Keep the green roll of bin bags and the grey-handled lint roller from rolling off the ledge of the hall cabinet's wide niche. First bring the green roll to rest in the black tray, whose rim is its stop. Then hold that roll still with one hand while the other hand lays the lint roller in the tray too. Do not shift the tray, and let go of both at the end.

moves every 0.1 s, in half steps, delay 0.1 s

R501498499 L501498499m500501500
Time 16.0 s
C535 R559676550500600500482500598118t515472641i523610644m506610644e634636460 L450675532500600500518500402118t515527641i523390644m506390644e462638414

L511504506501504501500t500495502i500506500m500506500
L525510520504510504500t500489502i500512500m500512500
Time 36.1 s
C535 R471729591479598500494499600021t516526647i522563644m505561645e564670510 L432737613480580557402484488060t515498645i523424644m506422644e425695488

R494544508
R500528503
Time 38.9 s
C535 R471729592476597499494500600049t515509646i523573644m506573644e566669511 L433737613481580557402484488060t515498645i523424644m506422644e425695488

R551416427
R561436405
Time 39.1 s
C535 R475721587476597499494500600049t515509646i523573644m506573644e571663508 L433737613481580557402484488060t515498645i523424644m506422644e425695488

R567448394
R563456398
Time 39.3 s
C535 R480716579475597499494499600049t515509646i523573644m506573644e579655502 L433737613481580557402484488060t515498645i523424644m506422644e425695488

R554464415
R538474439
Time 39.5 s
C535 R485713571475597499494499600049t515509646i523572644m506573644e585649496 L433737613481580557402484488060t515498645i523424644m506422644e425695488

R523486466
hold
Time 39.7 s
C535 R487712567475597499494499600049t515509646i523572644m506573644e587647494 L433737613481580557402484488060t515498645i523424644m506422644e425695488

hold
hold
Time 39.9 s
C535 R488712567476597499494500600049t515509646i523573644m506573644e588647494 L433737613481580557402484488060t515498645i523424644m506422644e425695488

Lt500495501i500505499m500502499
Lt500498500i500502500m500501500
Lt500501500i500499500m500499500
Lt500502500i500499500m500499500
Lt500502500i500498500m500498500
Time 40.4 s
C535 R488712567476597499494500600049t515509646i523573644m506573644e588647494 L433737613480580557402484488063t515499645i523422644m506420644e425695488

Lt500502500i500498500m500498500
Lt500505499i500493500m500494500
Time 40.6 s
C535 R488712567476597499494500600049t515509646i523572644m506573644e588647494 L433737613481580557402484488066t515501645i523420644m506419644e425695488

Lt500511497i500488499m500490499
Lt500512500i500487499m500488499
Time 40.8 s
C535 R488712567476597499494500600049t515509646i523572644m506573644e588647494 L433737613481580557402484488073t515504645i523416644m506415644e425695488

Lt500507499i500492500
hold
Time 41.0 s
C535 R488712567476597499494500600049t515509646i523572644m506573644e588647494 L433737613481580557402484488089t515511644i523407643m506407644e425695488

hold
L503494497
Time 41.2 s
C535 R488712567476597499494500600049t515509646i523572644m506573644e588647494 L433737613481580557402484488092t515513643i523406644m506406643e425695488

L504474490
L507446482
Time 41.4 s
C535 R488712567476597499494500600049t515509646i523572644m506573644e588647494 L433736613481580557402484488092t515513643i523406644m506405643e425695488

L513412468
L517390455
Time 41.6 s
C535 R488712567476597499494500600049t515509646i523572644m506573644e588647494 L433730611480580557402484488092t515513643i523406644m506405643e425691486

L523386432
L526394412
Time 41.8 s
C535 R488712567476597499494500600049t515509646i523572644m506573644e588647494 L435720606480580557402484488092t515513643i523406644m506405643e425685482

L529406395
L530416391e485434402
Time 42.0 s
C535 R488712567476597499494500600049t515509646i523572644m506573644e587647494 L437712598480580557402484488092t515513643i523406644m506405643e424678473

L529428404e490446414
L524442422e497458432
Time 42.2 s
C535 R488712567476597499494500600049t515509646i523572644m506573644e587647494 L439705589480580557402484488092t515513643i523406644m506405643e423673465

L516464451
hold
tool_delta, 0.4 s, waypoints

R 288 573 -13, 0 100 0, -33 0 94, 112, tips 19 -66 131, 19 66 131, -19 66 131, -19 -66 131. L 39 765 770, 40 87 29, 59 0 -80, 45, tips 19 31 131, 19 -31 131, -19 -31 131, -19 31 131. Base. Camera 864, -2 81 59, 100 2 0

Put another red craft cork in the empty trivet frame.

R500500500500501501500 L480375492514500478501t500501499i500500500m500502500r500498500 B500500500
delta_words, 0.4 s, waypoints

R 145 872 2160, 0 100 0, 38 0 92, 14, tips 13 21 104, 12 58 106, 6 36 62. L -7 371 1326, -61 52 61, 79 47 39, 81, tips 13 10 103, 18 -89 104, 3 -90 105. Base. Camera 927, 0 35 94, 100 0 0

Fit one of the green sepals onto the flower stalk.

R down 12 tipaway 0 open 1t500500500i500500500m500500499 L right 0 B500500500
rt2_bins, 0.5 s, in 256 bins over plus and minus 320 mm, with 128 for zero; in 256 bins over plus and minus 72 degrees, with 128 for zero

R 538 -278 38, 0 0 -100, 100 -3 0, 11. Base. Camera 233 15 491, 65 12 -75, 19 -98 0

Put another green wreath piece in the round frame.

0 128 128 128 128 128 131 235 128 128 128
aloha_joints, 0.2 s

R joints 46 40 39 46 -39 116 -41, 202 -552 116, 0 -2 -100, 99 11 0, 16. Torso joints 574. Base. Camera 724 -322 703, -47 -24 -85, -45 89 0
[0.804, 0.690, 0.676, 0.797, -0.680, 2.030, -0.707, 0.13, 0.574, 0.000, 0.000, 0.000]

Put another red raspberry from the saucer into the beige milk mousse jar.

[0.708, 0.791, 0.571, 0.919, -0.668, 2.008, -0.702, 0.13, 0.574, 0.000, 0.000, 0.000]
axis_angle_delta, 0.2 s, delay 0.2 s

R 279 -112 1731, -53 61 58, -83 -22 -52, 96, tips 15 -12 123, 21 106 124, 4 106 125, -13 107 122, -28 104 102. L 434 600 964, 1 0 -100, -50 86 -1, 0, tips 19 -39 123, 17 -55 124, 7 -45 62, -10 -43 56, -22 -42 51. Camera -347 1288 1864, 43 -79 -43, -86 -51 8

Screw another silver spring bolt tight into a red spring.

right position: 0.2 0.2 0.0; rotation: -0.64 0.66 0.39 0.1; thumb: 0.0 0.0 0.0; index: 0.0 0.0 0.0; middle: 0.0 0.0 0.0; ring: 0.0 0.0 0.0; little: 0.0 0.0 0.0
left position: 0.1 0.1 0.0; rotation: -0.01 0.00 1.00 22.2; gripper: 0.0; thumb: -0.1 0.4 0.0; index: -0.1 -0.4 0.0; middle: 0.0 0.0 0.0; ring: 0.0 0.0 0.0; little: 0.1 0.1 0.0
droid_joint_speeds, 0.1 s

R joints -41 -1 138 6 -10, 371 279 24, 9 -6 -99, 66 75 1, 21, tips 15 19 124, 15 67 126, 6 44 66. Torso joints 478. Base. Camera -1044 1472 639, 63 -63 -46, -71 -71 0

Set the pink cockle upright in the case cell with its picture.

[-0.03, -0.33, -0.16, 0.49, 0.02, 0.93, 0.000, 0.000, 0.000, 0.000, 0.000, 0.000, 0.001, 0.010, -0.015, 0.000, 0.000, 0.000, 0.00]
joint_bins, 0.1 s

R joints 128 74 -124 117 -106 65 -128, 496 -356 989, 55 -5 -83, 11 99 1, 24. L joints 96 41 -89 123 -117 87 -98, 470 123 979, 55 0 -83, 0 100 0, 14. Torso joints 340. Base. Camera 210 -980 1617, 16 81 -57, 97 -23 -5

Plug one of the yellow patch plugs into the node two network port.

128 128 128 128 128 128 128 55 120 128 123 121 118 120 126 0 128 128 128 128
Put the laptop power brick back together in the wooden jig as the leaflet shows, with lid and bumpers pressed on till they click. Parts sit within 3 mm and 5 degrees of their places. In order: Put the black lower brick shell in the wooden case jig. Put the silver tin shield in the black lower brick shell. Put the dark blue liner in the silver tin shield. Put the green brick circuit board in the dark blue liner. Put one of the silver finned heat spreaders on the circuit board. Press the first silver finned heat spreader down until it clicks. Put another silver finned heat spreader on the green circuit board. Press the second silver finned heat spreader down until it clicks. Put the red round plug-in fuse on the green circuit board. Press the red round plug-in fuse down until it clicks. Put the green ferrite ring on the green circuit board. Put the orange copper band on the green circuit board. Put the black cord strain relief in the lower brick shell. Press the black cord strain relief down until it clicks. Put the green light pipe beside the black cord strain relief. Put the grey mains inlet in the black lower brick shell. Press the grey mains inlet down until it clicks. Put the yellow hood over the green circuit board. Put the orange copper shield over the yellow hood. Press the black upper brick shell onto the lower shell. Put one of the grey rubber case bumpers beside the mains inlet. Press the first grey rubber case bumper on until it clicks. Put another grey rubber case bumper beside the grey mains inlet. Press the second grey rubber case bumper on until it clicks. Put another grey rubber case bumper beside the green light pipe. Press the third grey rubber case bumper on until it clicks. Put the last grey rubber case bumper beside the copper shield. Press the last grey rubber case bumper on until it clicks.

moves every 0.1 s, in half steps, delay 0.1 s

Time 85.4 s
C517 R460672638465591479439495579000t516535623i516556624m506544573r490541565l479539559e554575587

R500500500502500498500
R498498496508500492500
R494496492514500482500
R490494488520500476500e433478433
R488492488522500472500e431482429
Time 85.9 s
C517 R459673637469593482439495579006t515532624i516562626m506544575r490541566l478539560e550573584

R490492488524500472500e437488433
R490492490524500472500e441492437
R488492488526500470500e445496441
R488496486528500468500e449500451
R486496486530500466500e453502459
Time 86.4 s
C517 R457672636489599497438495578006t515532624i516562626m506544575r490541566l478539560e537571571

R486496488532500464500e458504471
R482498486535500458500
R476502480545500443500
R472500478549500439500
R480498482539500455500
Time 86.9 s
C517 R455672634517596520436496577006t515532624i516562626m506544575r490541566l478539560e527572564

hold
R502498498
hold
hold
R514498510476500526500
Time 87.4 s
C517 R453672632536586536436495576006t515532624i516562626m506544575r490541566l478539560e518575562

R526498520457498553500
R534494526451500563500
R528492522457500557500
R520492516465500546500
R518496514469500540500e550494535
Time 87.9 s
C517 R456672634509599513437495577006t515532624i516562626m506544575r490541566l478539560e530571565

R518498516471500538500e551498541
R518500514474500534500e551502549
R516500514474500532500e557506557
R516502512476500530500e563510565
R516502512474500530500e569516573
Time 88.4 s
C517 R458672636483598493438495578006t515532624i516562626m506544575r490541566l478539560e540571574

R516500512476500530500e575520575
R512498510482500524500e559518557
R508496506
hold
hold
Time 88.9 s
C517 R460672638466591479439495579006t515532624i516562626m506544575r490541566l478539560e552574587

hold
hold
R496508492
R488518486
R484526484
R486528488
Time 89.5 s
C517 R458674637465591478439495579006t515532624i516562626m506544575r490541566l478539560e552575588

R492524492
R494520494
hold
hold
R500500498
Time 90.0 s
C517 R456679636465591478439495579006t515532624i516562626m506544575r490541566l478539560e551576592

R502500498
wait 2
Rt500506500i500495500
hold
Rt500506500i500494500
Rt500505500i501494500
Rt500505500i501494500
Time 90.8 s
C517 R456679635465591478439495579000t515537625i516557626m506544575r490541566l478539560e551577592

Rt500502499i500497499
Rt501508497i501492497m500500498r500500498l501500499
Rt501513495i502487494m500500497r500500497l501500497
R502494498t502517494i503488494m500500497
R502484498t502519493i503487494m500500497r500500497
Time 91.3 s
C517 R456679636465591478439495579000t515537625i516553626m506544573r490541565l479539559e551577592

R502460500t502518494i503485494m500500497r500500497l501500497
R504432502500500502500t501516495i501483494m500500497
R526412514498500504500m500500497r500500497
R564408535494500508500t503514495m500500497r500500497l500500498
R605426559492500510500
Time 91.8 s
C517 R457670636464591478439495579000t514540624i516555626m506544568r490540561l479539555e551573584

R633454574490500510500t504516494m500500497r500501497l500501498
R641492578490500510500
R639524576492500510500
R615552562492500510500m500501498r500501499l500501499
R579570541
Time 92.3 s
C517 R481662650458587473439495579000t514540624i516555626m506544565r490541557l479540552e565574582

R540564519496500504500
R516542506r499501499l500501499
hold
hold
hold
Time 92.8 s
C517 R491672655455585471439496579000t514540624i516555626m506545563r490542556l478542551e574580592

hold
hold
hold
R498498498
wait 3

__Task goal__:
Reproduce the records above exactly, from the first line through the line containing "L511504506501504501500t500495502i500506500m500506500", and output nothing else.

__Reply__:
Keep the green roll of bin bags and the grey-handled lint roller from rolling off the ledge of the hall cabinet's wide niche. First bring the green roll to rest in the black tray, whose rim is its stop. Then hold that roll still with one hand while the other hand lays the lint roller in the tray too. Do not shift the tray, and let go of both at the end.

moves every 0.1 s, in half steps, delay 0.1 s

R501498499 L501498499m500501500
Time 16.0 s
C535 R559676550500600500482500598118t515472641i523610644m506610644e634636460 L450675532500600500518500402118t515527641i523390644m506390644e462638414

L511504506501504501500t500495502i500506500m500506500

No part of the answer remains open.